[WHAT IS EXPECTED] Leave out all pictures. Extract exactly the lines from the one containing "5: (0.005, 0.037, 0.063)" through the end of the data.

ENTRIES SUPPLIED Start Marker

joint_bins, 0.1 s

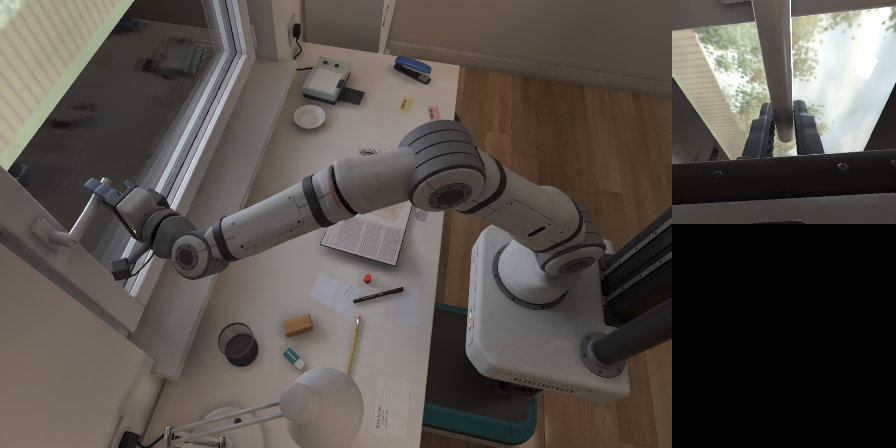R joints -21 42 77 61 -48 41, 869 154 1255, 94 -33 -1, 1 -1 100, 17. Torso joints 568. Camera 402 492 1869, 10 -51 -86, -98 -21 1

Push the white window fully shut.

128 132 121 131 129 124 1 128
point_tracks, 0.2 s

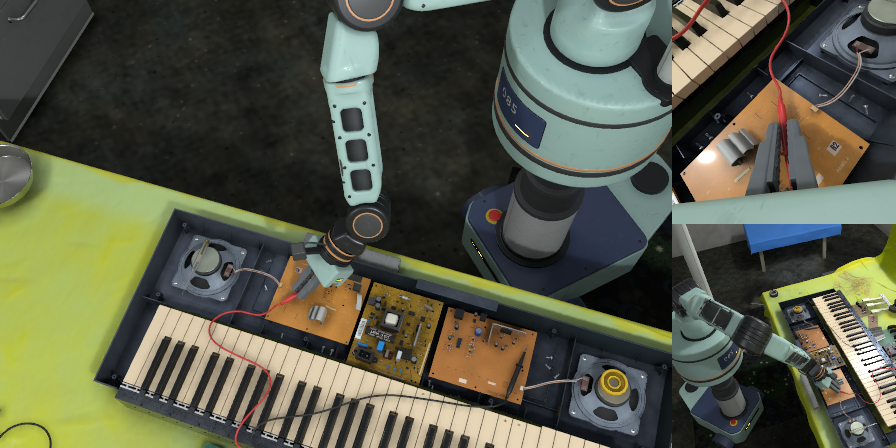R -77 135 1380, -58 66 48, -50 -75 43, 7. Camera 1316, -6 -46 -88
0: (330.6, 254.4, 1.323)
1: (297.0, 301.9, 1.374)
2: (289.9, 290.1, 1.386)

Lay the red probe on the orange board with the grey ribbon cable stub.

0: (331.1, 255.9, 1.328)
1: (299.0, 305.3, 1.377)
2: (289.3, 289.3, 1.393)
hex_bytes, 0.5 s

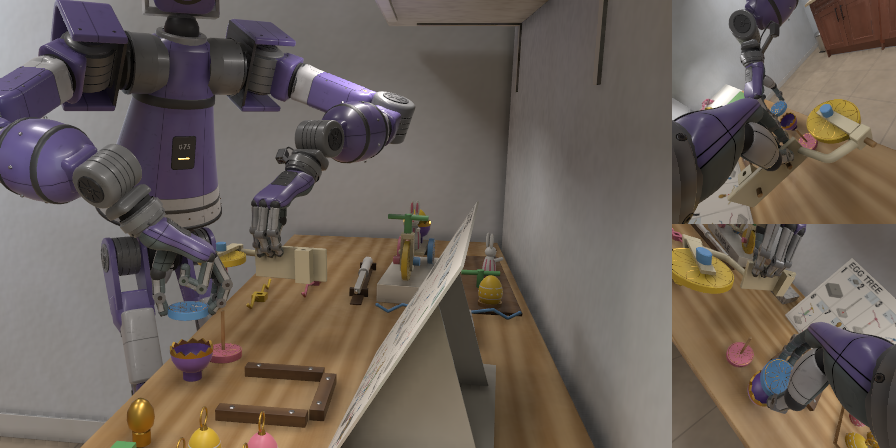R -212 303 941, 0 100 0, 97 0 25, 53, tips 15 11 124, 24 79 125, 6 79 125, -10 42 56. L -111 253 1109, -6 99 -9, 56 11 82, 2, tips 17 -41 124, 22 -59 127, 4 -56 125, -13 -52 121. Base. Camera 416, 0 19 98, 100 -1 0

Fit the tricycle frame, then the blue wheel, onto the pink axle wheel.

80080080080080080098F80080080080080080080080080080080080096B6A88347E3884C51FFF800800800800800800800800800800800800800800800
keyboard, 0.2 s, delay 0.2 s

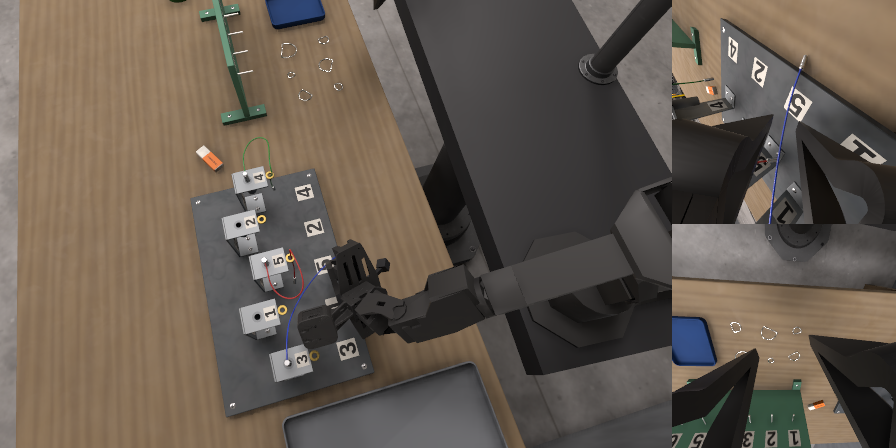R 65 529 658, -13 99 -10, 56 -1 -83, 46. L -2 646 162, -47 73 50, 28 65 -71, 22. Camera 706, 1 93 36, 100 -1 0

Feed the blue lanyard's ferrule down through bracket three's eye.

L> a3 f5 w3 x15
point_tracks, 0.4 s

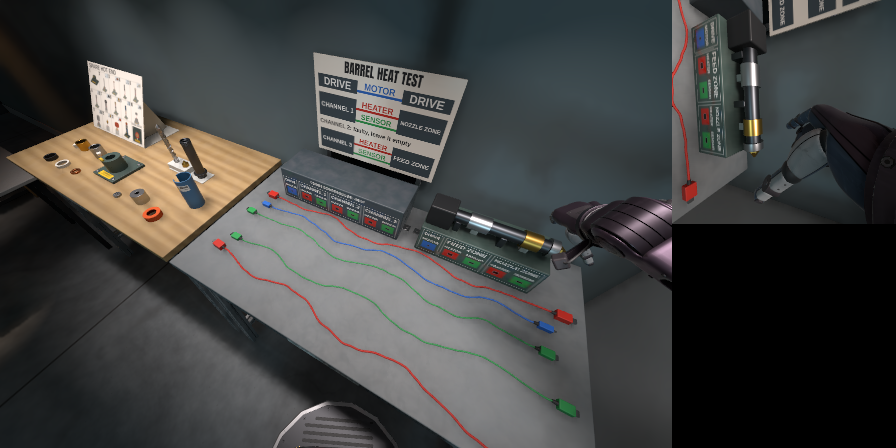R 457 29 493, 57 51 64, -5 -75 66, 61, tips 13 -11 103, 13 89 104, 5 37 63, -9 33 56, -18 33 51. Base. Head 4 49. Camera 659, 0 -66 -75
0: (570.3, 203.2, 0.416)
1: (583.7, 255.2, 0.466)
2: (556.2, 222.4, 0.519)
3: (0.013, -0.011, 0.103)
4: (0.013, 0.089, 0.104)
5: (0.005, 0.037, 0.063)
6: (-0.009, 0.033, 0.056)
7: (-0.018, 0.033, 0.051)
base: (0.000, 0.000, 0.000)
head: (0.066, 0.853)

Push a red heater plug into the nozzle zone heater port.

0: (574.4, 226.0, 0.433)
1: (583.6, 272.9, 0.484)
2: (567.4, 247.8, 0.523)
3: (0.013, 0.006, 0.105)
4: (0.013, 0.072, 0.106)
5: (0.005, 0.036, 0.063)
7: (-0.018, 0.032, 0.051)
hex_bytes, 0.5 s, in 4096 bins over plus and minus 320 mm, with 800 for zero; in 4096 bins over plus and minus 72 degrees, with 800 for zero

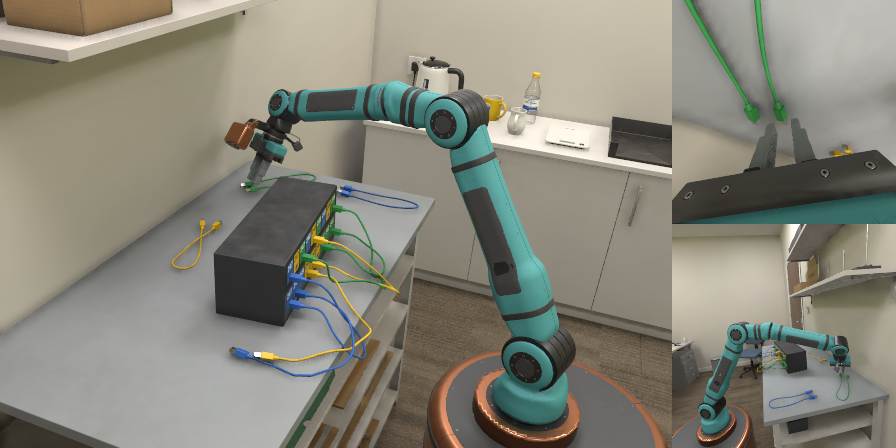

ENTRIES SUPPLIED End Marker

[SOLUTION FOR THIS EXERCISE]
5: (0.005, 0.037, 0.063)
6: (-0.009, 0.033, 0.056)
7: (-0.018, 0.033, 0.051)
base: (0.000, 0.000, 0.000)
head: (0.066, 0.853)

Push a red heater plug into the nozzle zone heater port.

0: (574.4, 226.0, 0.433)
1: (583.6, 272.9, 0.484)
2: (567.4, 247.8, 0.523)
3: (0.013, 0.006, 0.105)
4: (0.013, 0.072, 0.106)
5: (0.005, 0.036, 0.063)
7: (-0.018, 0.032, 0.051)
hex_bytes, 0.5 s, in 4096 bins over plus and minus 320 mm, with 800 for zero; in 4096 bins over plus and minus 72 degrees, with 800 for zero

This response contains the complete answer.